Ocular gene therapy has tremendous potential for the treatment of inherited retinal degenerations (IRDs) and to provide sustained delivery of therapeutic proteins.^1-5 Subretinal injection of adeno-associated viral (AAV) vectors provides strong, long-duration transgene expression and is currently the preferred approach. However, subretinal injection of viral vectors requires taking the patient to the operating room and performing a vitrectomy, which carries a 1% risk of postoperative retinal detachment and a high rate of cataract formation. The vector is injected through the retina into the subretinal space where the vector-containing fluid separates the photoreceptors from the retinal pigmented epithelium (RPE). The retinal detachment, or bleb, provides a confined space where many vector particles contact and enter photoreceptors and RPE, which has advantages and disadvantages. An advantage is that a high concentration of vector contacts and enters cells within the region of the bleb, resulting in high expression of transgene in those cells. A disadvantage is that there is little or no expression outside the region of the bleb, which is the majority of the retina. Subretinal injection of 250 µl of vector-containing fluid results in transduction of about 1/5 of photoreceptors and RPE. Another disadvantage is that separation of photoreceptor outer segments from the RPE can be damaging to photoreceptors, and while recovery is common, it does not always occur. This is particularly problematic when the bleb extends under the fovea, because reduction in visual acuity can occur.³ Eyes with retinal degeneration may have subretinal fibrosis, which increases adherence of photoreceptors to the RPE and makes it more difficult to perform a subretinal injection. High infusion pressure may be needed, and when fluid extends under the fovea, which is thin, the pressurized fluid may break through, creating a macular hole.

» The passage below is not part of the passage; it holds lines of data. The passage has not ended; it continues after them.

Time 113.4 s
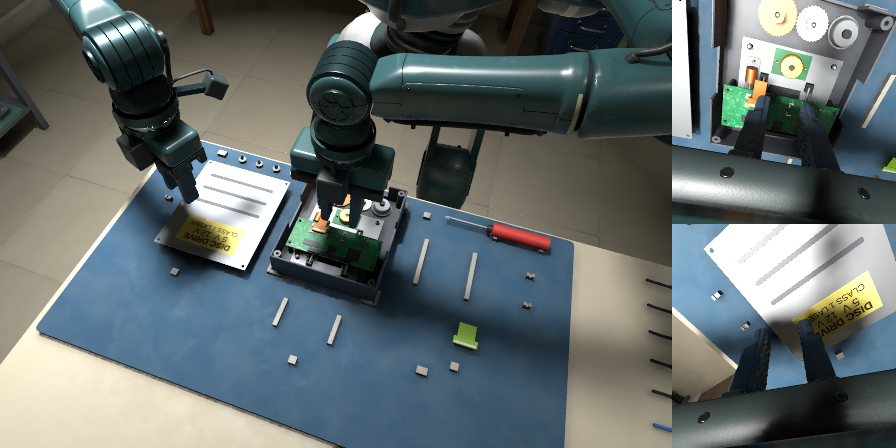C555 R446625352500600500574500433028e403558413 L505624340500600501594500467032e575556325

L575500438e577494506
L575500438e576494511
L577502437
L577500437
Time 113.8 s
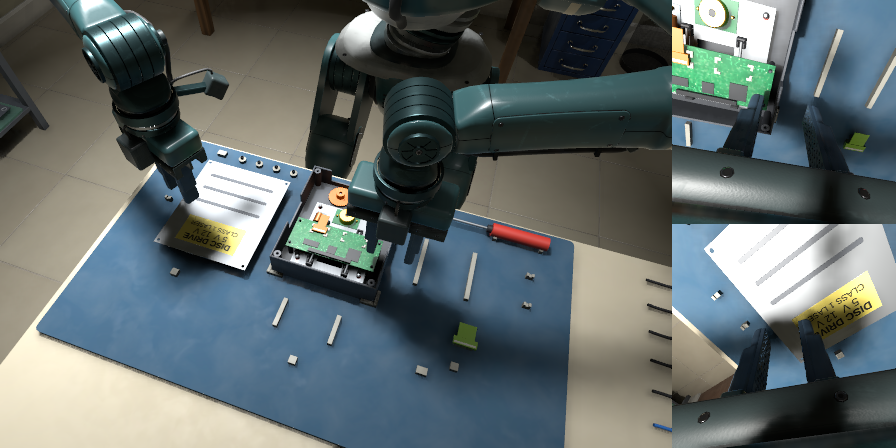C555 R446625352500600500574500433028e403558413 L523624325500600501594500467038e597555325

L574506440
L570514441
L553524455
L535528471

STUDY OF SUPRACHOROIDAL DELIVERY

It has recently been demonstrated that drugs can be delivered to the retina by injecting them into the suprachoroidal space.⁶ Fluorescent particles injected into the suprachoroidal space near the limbus are visualized around the entire circumference of the eye.⁷ Clinical trials using microneedles with a length that approximates the thickness of the sclera have demonstrated that suprachoroidal injections of triamcinolone acetonide are safe and result in prolonged improvement in macular edema due to uveitis or retinal vein occlusion.^8,9 Ocular sections obtained immediately after suprachoroidal injection of 3 µl of ink 1 mm posterior to the limbus in a rat showed that the choroid was thickened and filled with ink on the side of the injection. Although the thickness gradually decreased, the ink extended all the way to the ora serrata on the side of the eye opposite the injection.¹⁰ The ink filled the entire choroid from the sclera to the basal surface of the RPE but did not enter the RPE or retina. In contrast, AAV8 vectors injected into the suprachoroidal space are not confined by the basal surface of the RPE, but instead enter the RPE and photoreceptors.¹⁰ Ocular sections 2 weeks after suprachoroidal injection of 2.85x10¹⁰ gene copies (GC) of AAV8.GFP in rats showed green fluorescence in the choroid, RPE, and photoreceptors throughout the entire eye.

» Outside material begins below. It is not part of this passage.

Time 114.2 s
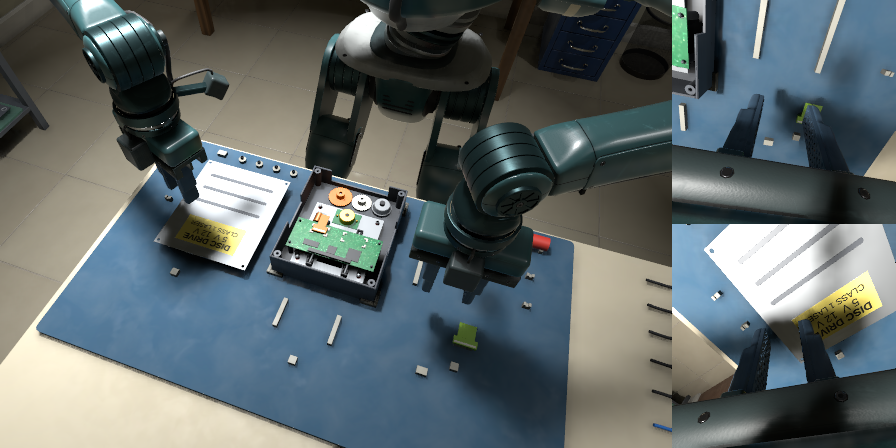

Similar widespread expression of GFP was seen 2 weeks after suprachoroidal injection of 50 µl containing 4.75x10¹¹ GC of AAV8.GFP in monkey and pig eyes, which are more similar in size to human eyes. As opposed to ocular sections for which magnification allows visualization of modest fluorescence, only very strong fluorescence can be visualized on flat mounts of the entire retina or RPE. Strong fluorescence is visualized throughout about 1/5 of the retina and RPE after suprachoroidal injection of 4.75x10¹¹ GC of AAV8.GFP in monkeys and pigs, and this can be significantly increased by performing a second suprachoroidal injection of AAV8.GFP on the opposite side of the eye. Thus, with multiple suprachoroidal injections of an AAV8 vector, high-level transgene expression can be obtained in essentially all RPE and photoreceptors. This is ideal for treatment of IRDs, because the optimal approach is to intervene early and substitute a normal gene for a defective gene to prevent dysfunction and death of as many photoreceptors and/or RPE cells as possible. Early intervention means treatment of young, asymptomatic patients who have a lot to lose because they may have many years of functional vision remaining before visual disability occurs and thus the reduced invasiveness and increased safety of suprachoroidal gene transfer is important.

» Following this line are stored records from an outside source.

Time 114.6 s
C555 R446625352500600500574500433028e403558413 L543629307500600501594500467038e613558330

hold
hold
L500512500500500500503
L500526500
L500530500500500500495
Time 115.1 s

SUPRACHOROIDAL DELIVERY IN GENE THERAPY

The potential of using suprachoroidal gene transfer for sustained delivery of a therapeutic protein was tested using RGX-314 (REGENXBIO), an AAV8 vector expressing a vascular endothelial growth factor (VEGF)-neutralizing protein. Suprachoroidal injection of RGX-314 strongly suppressed VEGF-induced vascular leakage in a rat model relevant to retinal/choroidal vascular diseases, and efficacy and level of expression were similar to that seen with subretinal injection of the same dose of RGX-314.¹⁰ This suggests that it may be feasible to deliver RGX-314 noninvasively in an outpatient setting to obtain sustained suppression of VEGF. This could revolutionize the treatment of highly prevalent retinal and choroidal vascular diseases.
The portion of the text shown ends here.